LOS ANGELES -- Tar from the Santa Barbara oil spill washed up at least as far away as a Los Angeles County beach last month, according to test results released Monday.
The findings confirmed what was suspected by many after globs of oil began swamping Southern California beaches in the weeks after a pipeline dumped up to 101,000 gallons of crude oil on the coast May 19.
Goo that washed up on beaches east and south of Santa Barbara was sent to labs for "fingerprint" analysis to determine if it came from the Plains All American Pipeline spill or from oil that seeps naturally from the seabed.

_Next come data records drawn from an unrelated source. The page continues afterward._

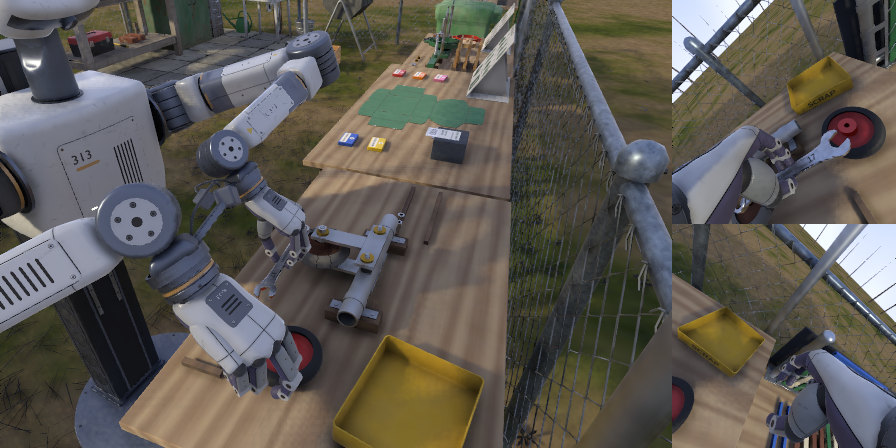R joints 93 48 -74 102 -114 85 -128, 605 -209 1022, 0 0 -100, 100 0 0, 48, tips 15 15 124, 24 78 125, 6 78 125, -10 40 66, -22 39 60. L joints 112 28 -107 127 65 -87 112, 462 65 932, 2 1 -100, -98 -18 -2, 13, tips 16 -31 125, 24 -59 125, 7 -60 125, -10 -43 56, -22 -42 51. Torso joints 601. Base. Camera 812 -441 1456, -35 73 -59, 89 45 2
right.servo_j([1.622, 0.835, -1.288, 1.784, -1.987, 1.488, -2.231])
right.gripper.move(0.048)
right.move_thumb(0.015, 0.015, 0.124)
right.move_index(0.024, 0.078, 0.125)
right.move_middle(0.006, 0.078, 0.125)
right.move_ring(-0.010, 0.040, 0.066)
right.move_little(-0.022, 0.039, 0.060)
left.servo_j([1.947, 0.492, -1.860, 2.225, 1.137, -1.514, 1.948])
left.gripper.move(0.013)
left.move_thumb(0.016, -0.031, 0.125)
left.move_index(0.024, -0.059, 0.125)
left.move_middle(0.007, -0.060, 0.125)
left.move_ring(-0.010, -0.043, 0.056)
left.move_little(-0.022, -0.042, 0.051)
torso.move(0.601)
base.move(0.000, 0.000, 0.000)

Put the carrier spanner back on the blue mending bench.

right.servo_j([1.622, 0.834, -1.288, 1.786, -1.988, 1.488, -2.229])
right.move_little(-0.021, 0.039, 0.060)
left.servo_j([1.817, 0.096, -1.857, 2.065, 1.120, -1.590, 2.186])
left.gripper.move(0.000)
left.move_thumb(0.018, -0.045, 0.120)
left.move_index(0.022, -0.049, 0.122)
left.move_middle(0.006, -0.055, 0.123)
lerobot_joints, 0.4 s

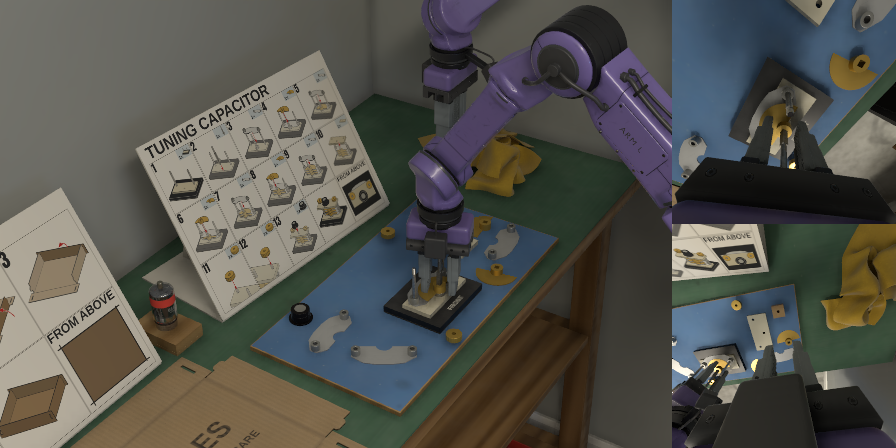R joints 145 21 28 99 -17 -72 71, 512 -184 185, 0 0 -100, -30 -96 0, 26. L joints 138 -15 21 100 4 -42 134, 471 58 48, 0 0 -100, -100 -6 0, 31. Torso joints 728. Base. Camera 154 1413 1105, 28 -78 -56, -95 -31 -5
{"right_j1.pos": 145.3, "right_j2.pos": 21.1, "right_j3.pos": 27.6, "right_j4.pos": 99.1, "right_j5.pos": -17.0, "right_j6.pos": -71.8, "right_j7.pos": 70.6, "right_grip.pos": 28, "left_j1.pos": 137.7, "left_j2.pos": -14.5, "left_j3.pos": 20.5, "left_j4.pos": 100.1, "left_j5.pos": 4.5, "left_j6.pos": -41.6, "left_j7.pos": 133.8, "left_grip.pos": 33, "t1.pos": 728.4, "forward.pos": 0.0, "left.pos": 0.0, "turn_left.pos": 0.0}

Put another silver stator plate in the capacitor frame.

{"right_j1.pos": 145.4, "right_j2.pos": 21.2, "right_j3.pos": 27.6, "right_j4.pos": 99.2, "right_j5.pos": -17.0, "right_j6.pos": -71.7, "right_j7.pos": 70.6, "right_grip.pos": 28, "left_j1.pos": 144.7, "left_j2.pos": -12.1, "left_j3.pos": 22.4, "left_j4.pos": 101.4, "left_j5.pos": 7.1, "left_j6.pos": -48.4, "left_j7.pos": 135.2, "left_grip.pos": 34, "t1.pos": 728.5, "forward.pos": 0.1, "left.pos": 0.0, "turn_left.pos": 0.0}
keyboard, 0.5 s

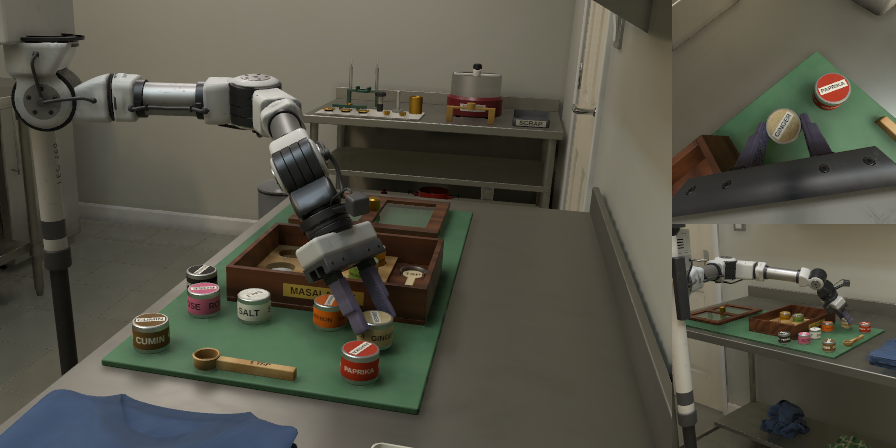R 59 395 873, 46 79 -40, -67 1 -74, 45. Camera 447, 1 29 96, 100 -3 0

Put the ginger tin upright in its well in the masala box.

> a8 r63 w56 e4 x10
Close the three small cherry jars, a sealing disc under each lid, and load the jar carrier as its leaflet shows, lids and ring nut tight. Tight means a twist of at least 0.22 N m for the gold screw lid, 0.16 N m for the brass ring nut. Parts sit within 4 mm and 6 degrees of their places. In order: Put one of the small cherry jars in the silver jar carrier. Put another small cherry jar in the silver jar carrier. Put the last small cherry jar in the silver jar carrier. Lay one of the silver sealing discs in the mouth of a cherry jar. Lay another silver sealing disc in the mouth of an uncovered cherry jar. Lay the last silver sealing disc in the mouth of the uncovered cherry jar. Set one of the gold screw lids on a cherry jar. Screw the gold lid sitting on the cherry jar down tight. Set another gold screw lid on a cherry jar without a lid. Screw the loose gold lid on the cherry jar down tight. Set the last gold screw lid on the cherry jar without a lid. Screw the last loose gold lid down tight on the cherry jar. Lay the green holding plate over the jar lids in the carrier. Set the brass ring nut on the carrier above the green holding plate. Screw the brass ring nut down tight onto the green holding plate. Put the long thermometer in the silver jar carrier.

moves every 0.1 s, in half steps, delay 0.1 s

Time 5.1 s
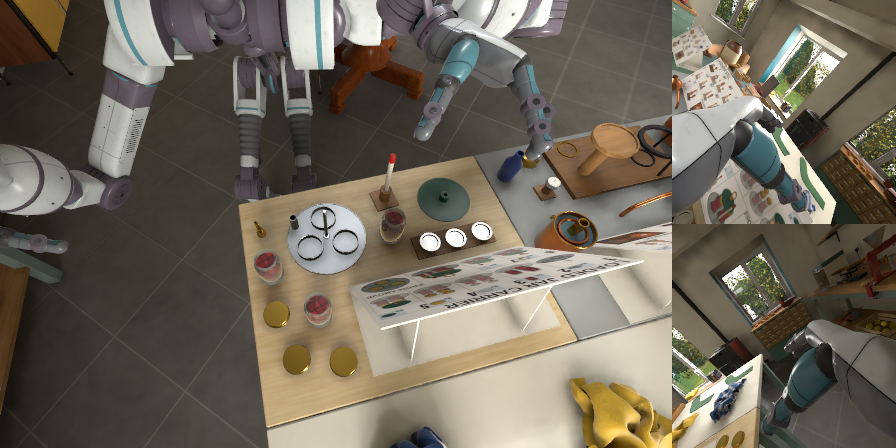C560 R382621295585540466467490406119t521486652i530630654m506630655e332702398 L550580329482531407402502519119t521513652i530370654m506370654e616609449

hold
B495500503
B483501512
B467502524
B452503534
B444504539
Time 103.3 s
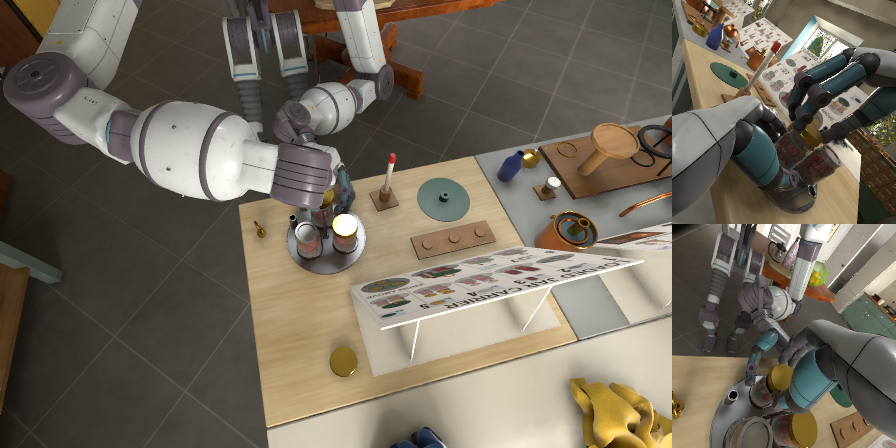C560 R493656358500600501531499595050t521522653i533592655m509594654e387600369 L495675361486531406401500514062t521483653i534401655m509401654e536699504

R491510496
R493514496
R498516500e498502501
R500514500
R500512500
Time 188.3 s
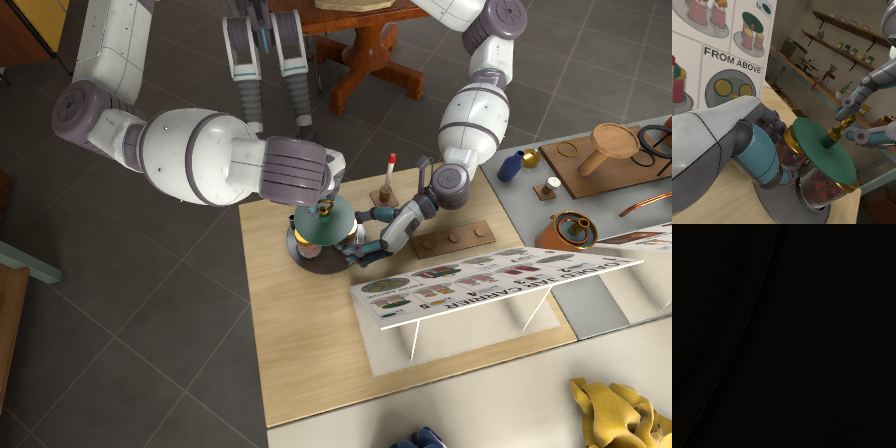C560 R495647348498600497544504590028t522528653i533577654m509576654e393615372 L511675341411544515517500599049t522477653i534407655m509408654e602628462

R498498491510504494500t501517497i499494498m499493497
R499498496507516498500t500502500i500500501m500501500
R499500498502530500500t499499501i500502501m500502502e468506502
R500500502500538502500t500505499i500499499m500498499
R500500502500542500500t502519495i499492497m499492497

Tar balls are routinely found on beaches in the area, but the quantity and size - some described as big as patties - forced officials to shut down popular surf and swim posts while they were cleaned up about 100 miles from where the spill entered the ocean at Refugio State Beach.
Three tar-ball samples taken in the Manhattan Beach area on May 27 were traced to the spill. Two of the sample results were reported by Plains, and one was reported by the state Department of Fish and Wildlife.
While testing continues on samples found as far south as San Clemente Beach in Orange County, it's too early to declare that the spill was responsible for most of the oil and tar that appeared on local beaches, said Alexia Retallack of the Department of Fish and Wildlife.
"Is it possible that Refugio oil got to Manhattan Beach?" she said. "We have a tar ball that matches Refugio oil. It answered that question for folks."
Four of the samples that Plains had analyzed by scientists at Woods Hole Oceanographic Institution in Massachusetts and the University of California, Santa Barbara were consistent with natural seeps, the company said.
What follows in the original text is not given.